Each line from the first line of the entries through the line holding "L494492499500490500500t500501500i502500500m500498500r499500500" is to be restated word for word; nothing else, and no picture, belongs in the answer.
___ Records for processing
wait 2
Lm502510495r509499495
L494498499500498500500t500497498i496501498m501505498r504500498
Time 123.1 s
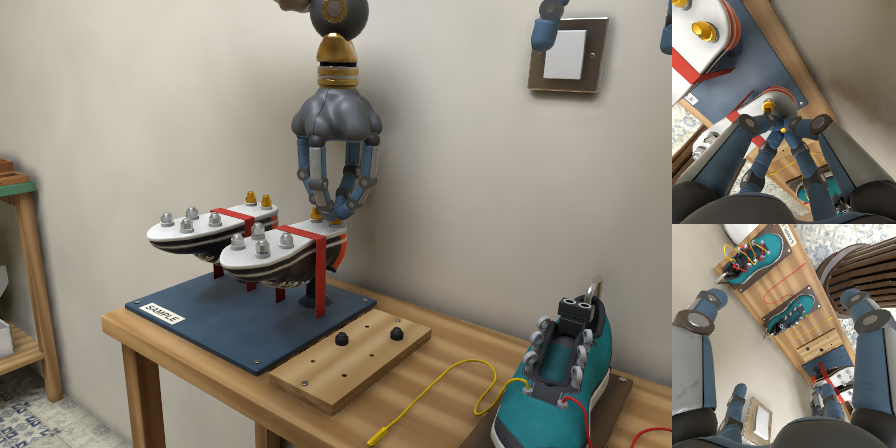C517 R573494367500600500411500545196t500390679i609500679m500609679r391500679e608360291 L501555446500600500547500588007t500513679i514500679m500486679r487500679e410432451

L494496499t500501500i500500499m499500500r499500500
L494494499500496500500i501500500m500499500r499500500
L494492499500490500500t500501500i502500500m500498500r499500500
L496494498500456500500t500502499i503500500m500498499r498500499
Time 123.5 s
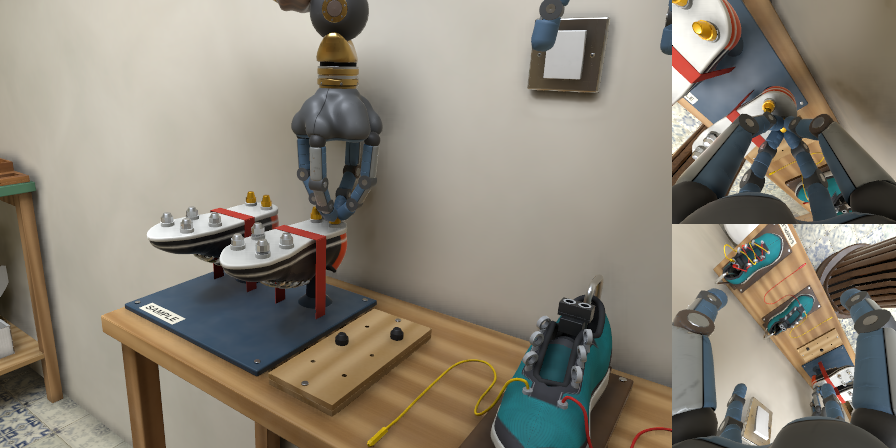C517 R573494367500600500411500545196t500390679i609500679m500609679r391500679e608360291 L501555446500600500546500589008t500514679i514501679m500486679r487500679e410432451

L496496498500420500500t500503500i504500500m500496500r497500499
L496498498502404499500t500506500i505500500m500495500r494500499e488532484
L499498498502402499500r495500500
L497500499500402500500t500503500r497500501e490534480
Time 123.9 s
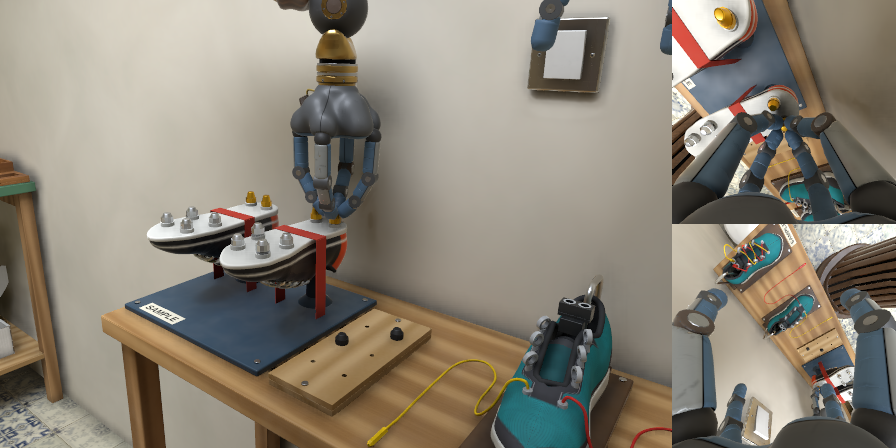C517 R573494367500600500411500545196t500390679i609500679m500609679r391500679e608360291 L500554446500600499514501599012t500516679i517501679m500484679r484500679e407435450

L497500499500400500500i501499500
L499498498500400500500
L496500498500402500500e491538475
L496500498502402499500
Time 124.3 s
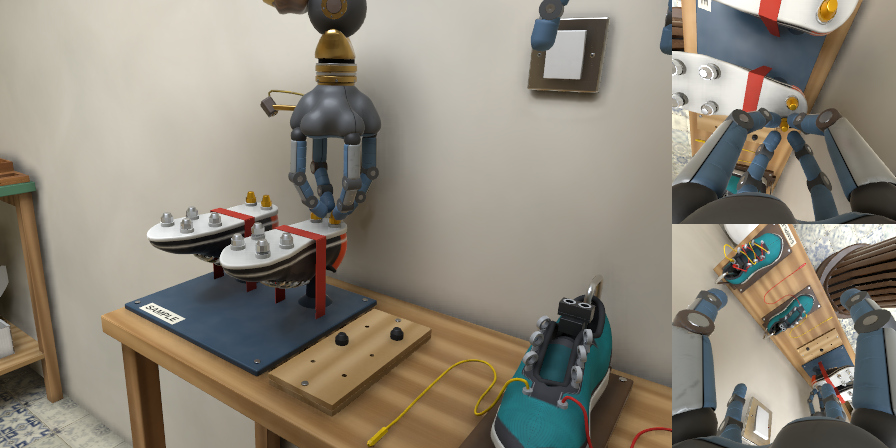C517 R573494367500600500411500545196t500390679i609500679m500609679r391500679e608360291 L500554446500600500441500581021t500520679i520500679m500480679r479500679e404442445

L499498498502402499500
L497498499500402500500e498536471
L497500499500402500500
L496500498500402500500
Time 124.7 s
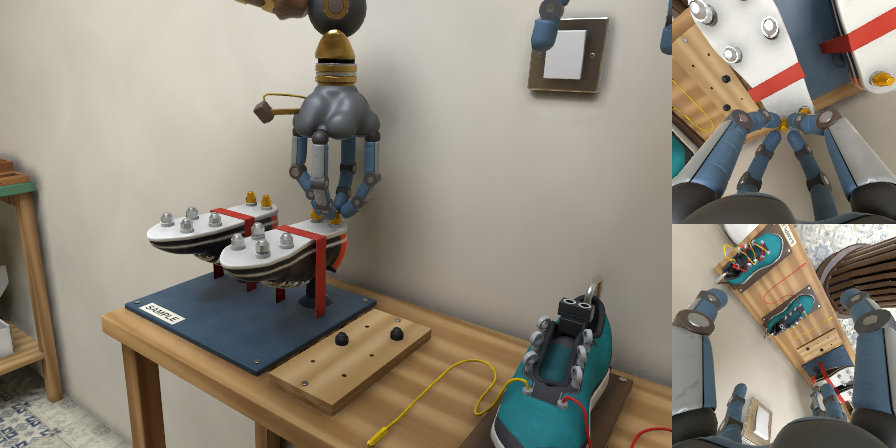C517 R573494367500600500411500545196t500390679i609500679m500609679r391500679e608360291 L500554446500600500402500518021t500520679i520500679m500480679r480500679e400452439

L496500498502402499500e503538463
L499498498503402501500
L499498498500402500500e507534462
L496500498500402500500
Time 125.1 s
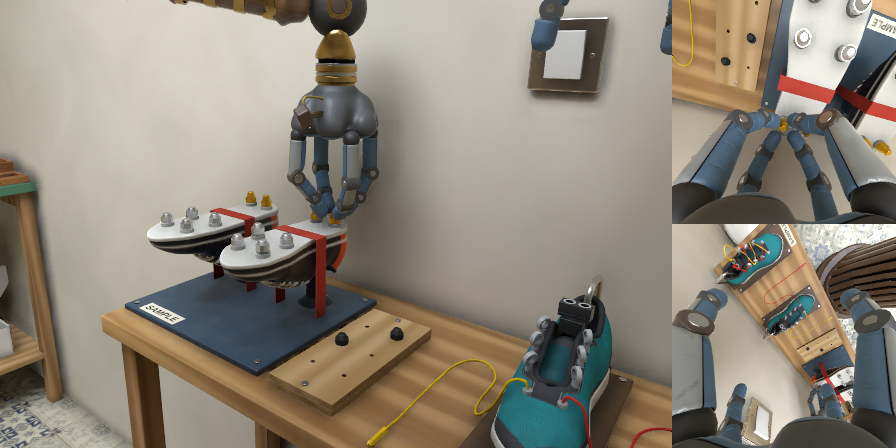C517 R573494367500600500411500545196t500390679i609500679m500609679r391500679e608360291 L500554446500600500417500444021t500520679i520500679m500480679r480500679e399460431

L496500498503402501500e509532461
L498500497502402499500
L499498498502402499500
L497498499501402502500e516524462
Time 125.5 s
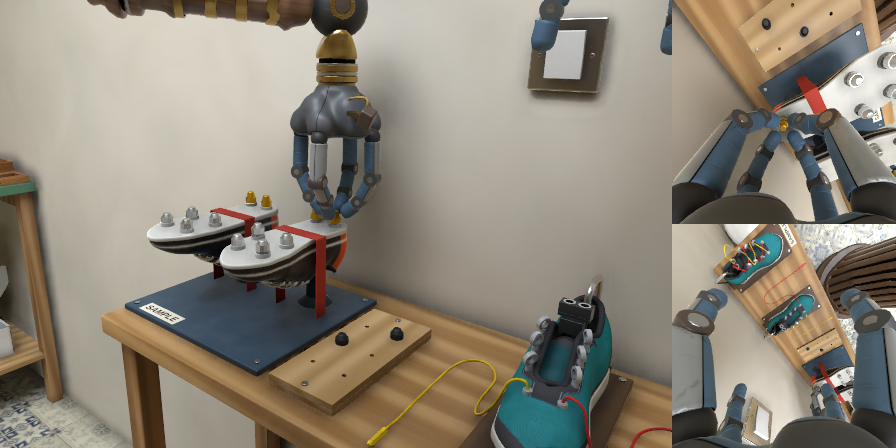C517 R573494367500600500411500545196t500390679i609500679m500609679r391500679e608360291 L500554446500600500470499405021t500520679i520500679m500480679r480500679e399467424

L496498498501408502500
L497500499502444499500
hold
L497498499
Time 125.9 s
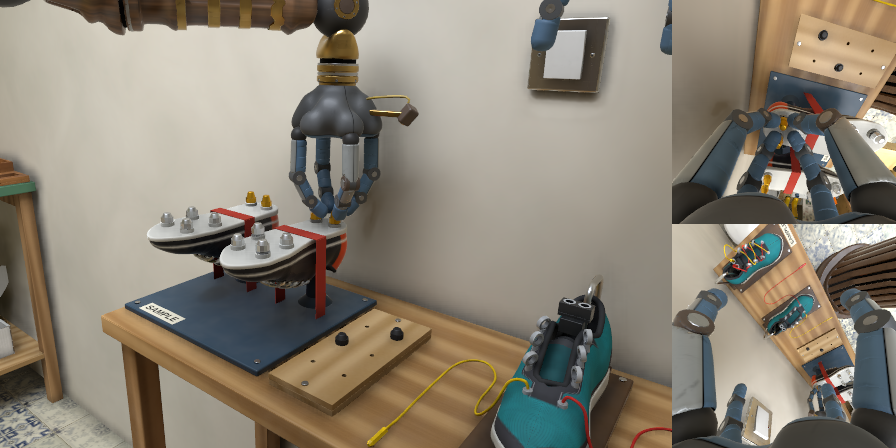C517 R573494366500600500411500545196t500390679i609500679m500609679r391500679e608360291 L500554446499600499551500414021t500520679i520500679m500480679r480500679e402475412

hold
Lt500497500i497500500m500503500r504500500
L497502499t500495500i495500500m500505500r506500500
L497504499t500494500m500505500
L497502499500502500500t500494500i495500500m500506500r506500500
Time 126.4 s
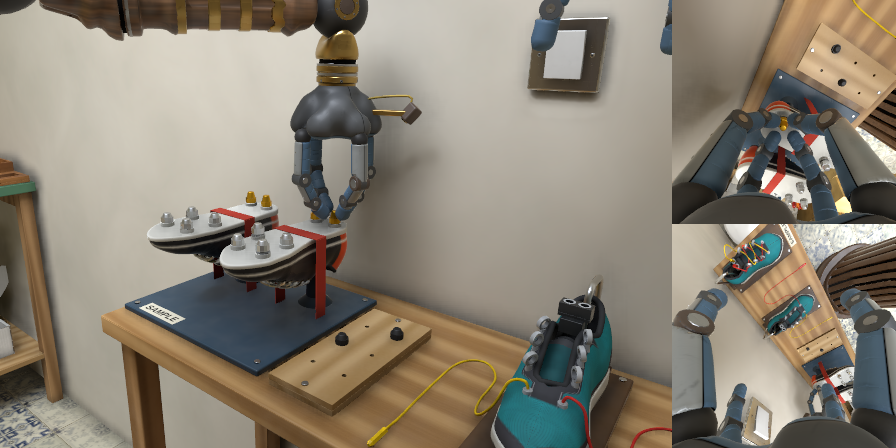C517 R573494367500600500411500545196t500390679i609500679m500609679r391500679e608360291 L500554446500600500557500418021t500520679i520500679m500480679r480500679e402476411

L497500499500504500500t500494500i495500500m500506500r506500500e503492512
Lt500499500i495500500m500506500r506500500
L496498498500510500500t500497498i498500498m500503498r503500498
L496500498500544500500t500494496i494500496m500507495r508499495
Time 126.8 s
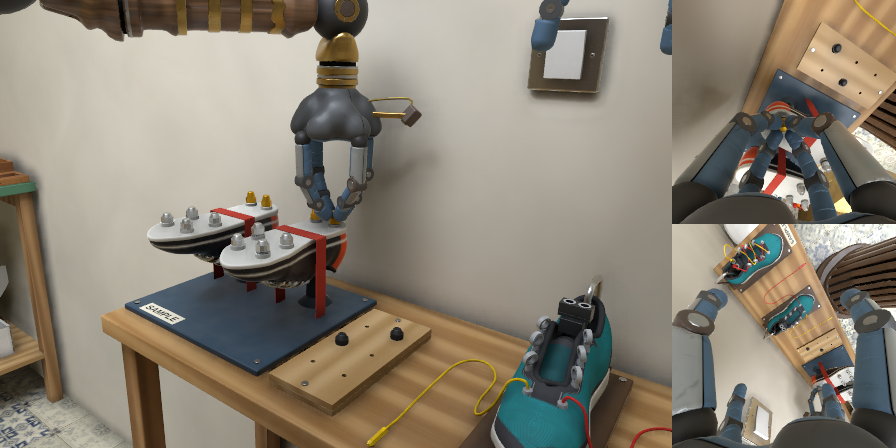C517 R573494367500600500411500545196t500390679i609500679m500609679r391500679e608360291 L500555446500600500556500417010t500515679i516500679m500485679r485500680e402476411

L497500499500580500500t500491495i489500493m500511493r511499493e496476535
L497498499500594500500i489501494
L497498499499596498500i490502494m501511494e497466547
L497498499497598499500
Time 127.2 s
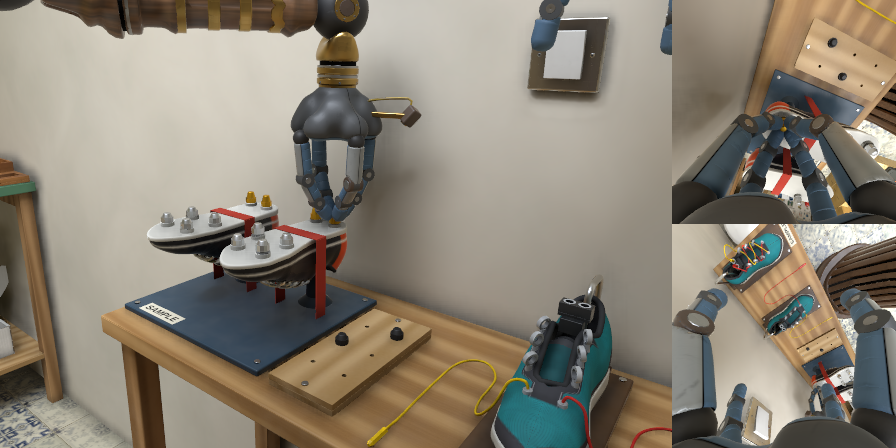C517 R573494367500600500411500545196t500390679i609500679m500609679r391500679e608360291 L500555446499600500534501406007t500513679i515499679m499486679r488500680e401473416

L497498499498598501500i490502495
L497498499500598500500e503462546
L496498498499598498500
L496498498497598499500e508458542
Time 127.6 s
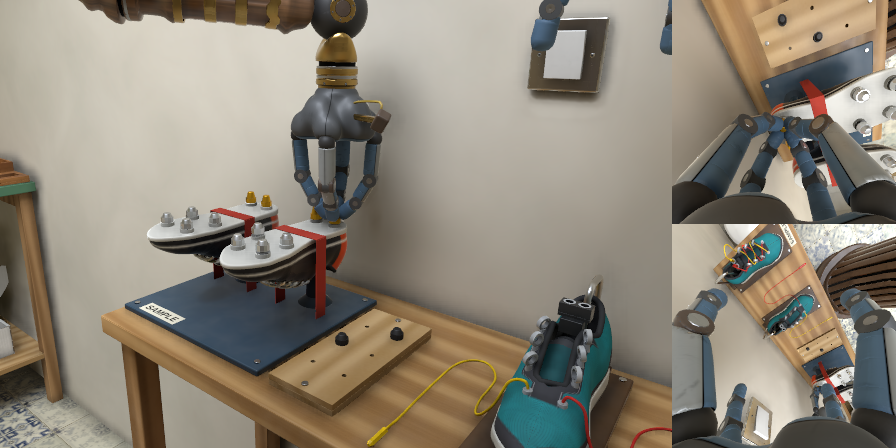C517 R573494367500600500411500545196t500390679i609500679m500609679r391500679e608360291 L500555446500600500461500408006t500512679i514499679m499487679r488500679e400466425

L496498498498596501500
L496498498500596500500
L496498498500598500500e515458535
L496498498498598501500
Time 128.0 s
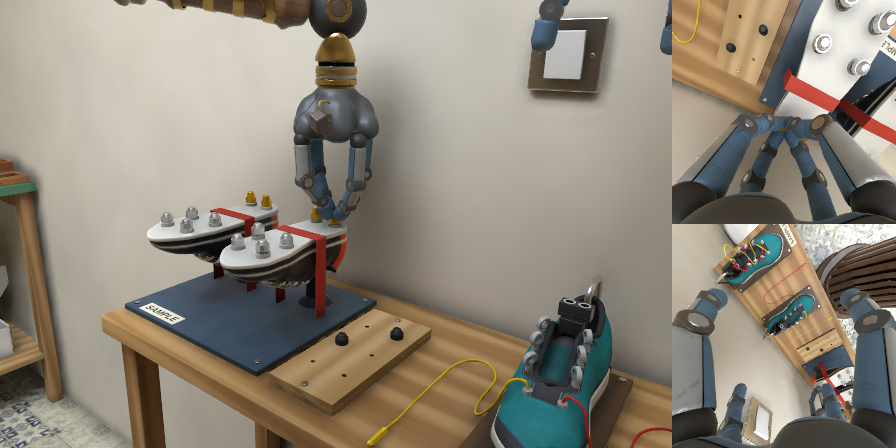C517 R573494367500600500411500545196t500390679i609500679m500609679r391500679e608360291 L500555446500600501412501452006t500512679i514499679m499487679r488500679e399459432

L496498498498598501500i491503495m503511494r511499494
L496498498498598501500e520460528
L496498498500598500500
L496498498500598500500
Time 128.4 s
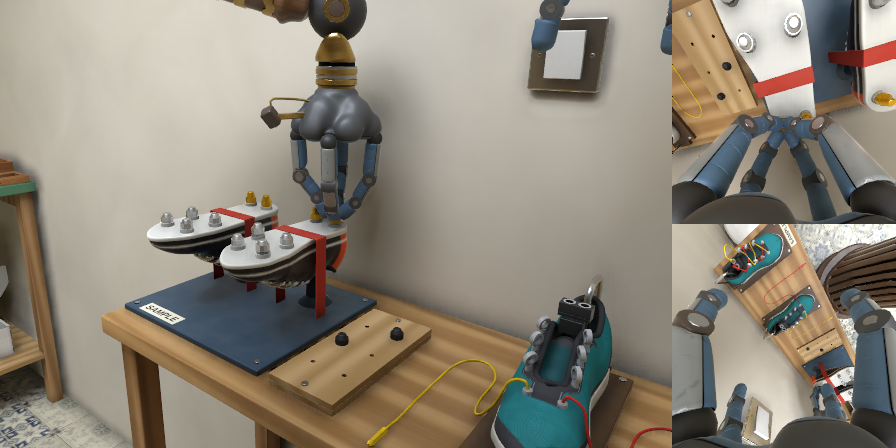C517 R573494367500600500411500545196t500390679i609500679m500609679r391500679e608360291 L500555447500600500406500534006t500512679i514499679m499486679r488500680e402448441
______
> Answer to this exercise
wait 2
Lm502510495r509499495
L494498499500498500500t500497498i496501498m501505498r504500498
Time 123.1 s
C517 R573494367500600500411500545196t500390679i609500679m500609679r391500679e608360291 L501555446500600500547500588007t500513679i514500679m500486679r487500679e410432451

L494496499t500501500i500500499m499500500r499500500
L494494499500496500500i501500500m500499500r499500500
L494492499500490500500t500501500i502500500m500498500r499500500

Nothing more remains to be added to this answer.